Het aantal programma's dat kan worden geregistreerd, is afhankelijk per functie.
Kopieermachine: 25 programma's
Documentserver: 25 programma's
Fax: 100 programma's
Scanner: 25 programma's
De volgende instellingen kunnen in programma's worden geregistreerd:
Kopieerapparaat:
Belichting, papierlade, Orig. (Instellingen voor originelen), Autom. verkl./vergr., Verk/verg (Verkleinen/vergroten), Overige functies (Overige functies), aantal kopieën
Documentserver (op het afdrukscherm van het eerste document):
2-zijdig: Boven/boven, 2-zijdig: Boven/onder, Sorteren, Overige functies (Overige functies), aantal afdrukken
Fax:
Overdrachtstype, geheugenverzending/directe verzending, Selecteer bestemming uit adresboek (met uitzondering van mapbestemmingen), Handm. inv., TX-statusrapport, Verzendinstell. (met uitzondering van Onderwerp en Naam afzender)
Scanner:
Origineel, Verzendinstell. (met uitzondering van Bestandsnaam, Beveil.inst. in Bestandstype, Naam afzender en Gebr.naam en Wachtwoord in Bestand opslaan)

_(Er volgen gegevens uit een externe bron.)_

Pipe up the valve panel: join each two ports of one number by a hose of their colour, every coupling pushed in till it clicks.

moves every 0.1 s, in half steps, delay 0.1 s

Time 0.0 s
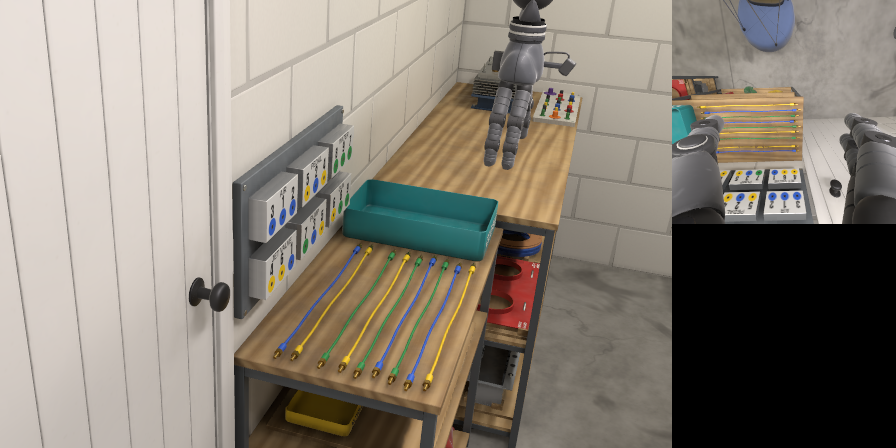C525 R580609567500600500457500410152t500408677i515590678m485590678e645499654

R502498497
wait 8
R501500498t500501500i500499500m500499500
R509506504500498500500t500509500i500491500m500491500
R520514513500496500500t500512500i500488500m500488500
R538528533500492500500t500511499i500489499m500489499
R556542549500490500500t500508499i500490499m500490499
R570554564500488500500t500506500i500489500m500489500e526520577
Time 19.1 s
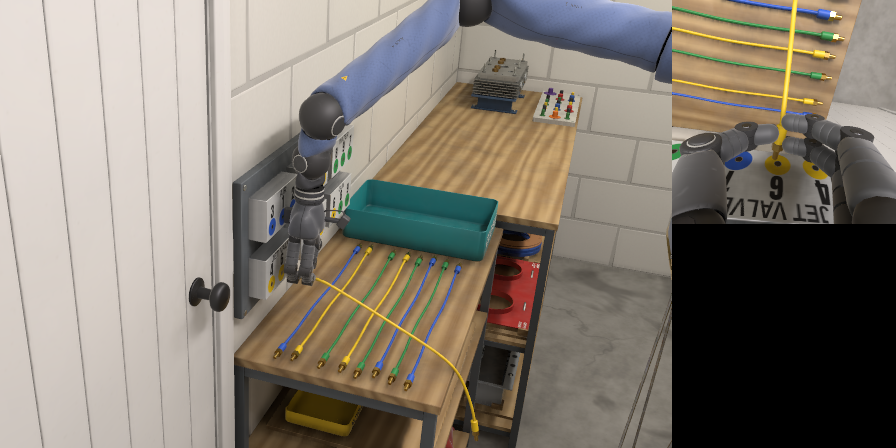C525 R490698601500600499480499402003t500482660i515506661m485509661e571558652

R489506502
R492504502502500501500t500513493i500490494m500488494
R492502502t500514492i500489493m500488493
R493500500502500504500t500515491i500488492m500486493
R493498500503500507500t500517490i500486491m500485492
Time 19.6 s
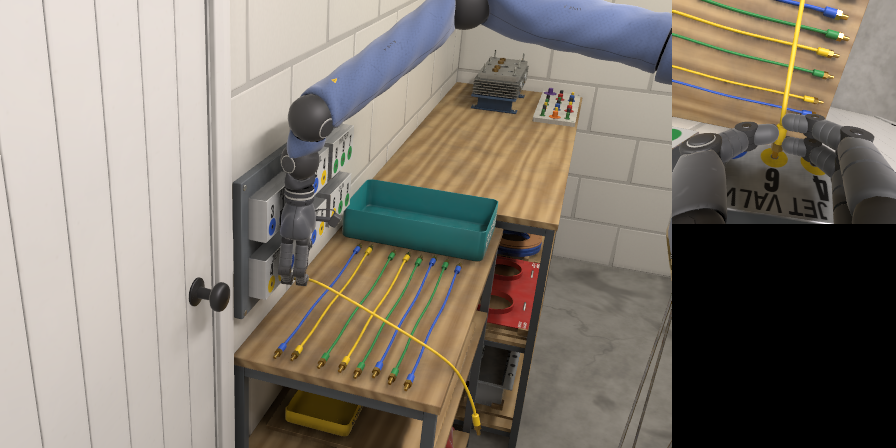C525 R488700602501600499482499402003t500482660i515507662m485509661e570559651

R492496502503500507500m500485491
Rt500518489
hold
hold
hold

Dit gedeelte beschrijft hoe u functies in een programma registreert met de functie kopieermachine als voorbeeld.
Druk op de toets [Home] linksboven op het bedieningspaneel en druk op het pictogram [Kopieermachine] in het [Home]-scherm.

Bewerk de kopieerinstellingen zodat alle functies die u in het geheugen wilt opslaan, zijn geselecteerd.

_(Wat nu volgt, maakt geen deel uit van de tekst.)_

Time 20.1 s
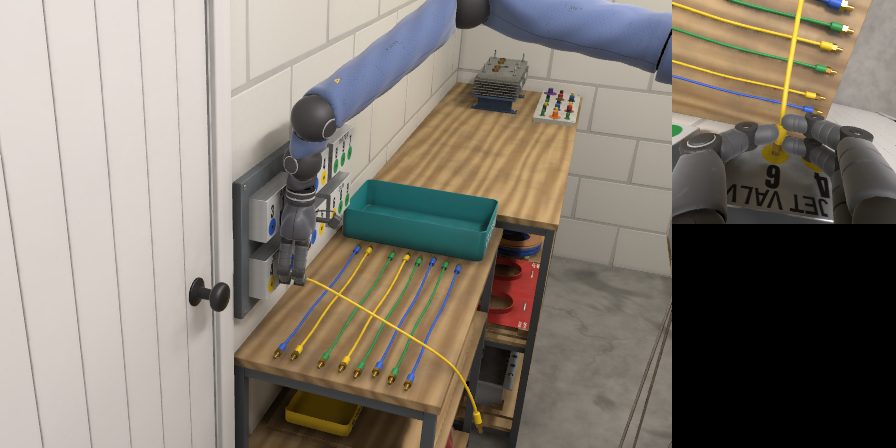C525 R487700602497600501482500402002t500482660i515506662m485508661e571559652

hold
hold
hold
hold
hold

Druk op de knop [Programmeren].

Druk op [Geprogram.].
Druk op het nummer van het programma dat u wilt registreren.

Voer de programmanaam in.
Druk op [OK].
Druk twee keer op [Afsluiten].
![]()
Het aantal tekens dat u voor een programmanaam kunt invoeren, is per functie verschillend:
Kopieermachine: 34 tekens
Documentserver: 34 tekens
Fax: 20 tekens
Scanner: 34 tekens
Wanneer een bepaald programma als standaard wordt geregistreerd, worden de waarden ervan de standaardinstellingen. Deze waarden worden weergegeven zonder op de toets [Programmeren] te drukken wanneer instellingen worden verwijderd of gereset en wanneer het apparaat wordt aangezet. Zie De standaardfuncties van het beginscherm wijzigen.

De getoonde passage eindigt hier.